Symantec's endpoint-based NAC software performs what the company calls peer-to-peer NAC - a way to limit the damage that infected endpoints might inflict.
Symantec NAC enforcement is located in its endpoint software, so each endpoint contains knowledge of its own configuration-compliance status.
With peer-to-peer NAC, groups of endpoints fitted out with Symantec’s NAC software can be restricted to talking only to other endpoints in their group and only of those endpoints meet NAC requirements. The peer-to-peer NAC software does not restrict what servers endpoints can reach.
When a protected endpoint receives TCP or UDP connection attempts from another device in its group, the initiating device must declare its NAC status. If the initiating device is out of NAC compliance, the connection is denied (Compare NAC products).

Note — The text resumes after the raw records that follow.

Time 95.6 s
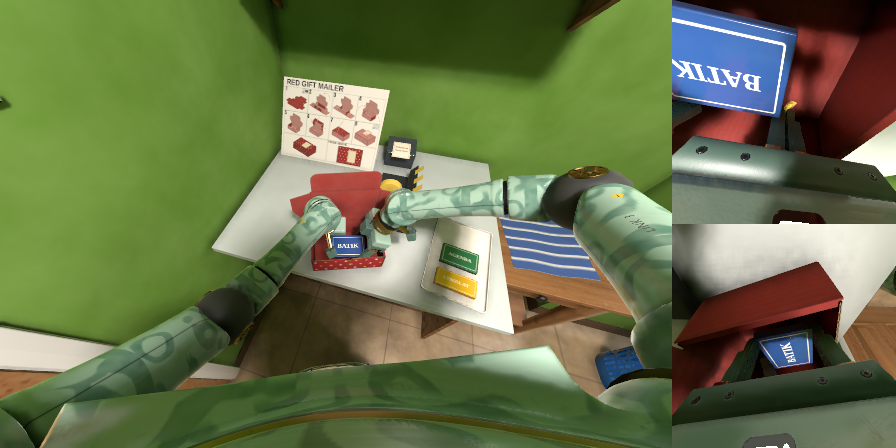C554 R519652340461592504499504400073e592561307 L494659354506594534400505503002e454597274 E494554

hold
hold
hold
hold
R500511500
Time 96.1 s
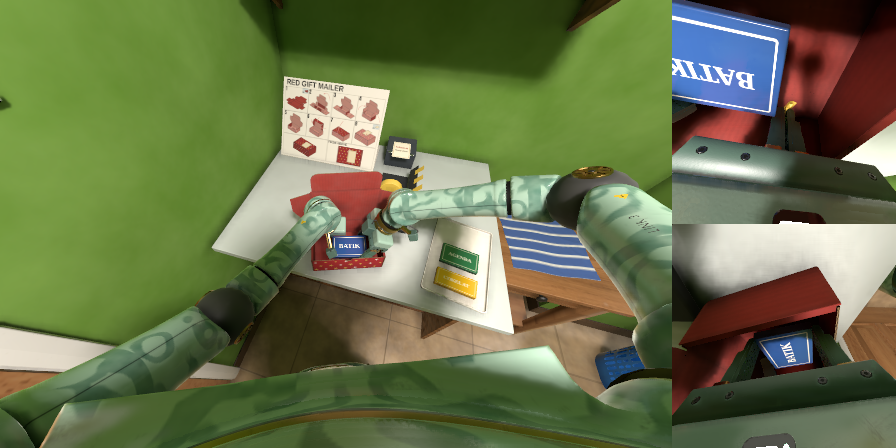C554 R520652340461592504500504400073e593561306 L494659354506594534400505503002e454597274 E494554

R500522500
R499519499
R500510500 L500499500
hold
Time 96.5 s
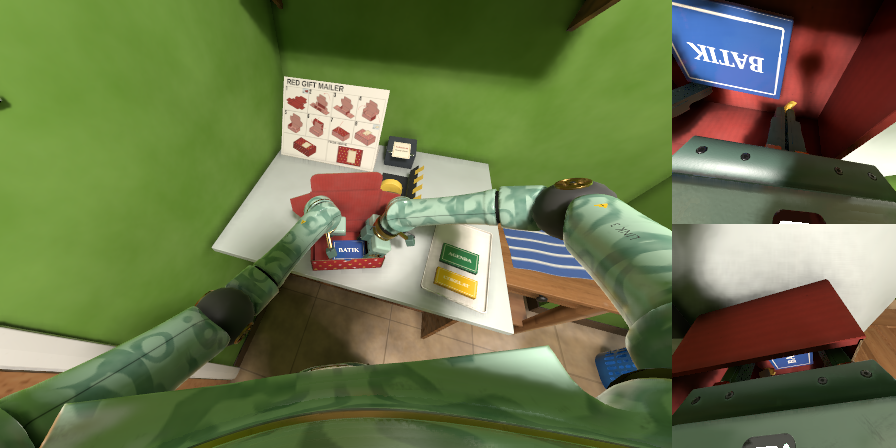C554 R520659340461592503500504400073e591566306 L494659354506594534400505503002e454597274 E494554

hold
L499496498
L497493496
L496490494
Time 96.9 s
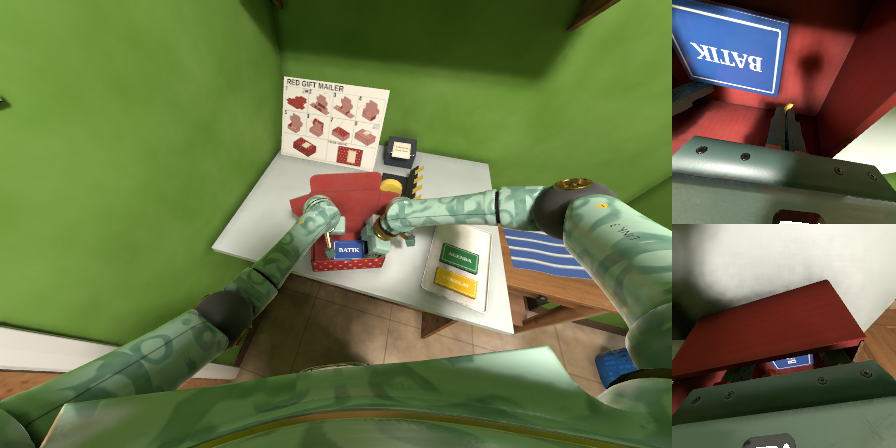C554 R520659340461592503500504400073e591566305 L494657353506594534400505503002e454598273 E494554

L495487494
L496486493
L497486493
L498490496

NAC doesn’t guarantee that devices are free of infections, just that their configurations comply with network NAC policies. This mitigates risk.
By requiring that peer devices also comply with NAC configuration policies, peer-to-peer NAC can reduce the chances that machines will become infected via peer devices.

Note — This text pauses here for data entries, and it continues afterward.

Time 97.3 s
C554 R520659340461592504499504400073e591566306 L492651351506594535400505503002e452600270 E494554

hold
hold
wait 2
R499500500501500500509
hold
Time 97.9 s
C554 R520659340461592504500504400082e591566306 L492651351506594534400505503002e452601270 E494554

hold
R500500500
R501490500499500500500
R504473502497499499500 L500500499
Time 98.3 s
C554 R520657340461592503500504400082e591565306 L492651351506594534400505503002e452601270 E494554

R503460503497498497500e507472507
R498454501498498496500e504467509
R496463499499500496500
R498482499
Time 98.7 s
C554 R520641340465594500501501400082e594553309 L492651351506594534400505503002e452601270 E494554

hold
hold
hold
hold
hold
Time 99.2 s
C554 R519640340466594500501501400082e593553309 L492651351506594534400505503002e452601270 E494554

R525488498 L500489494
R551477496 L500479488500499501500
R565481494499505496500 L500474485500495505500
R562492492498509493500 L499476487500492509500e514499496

These peer groups are set up in Symantec’s policy manager, and the policies within the group deal with incoming traffic only.
The big limit of this feature is that it can apply only to machines that are managed and have the Symantec NAC client. So guest machines and those owned by consultants would not support this feature, and they would have to be isolated via other means.
Even so, this peer-to-peer feature is another layer of protection on the risk-mitigation side of the equation, which can’t hurt.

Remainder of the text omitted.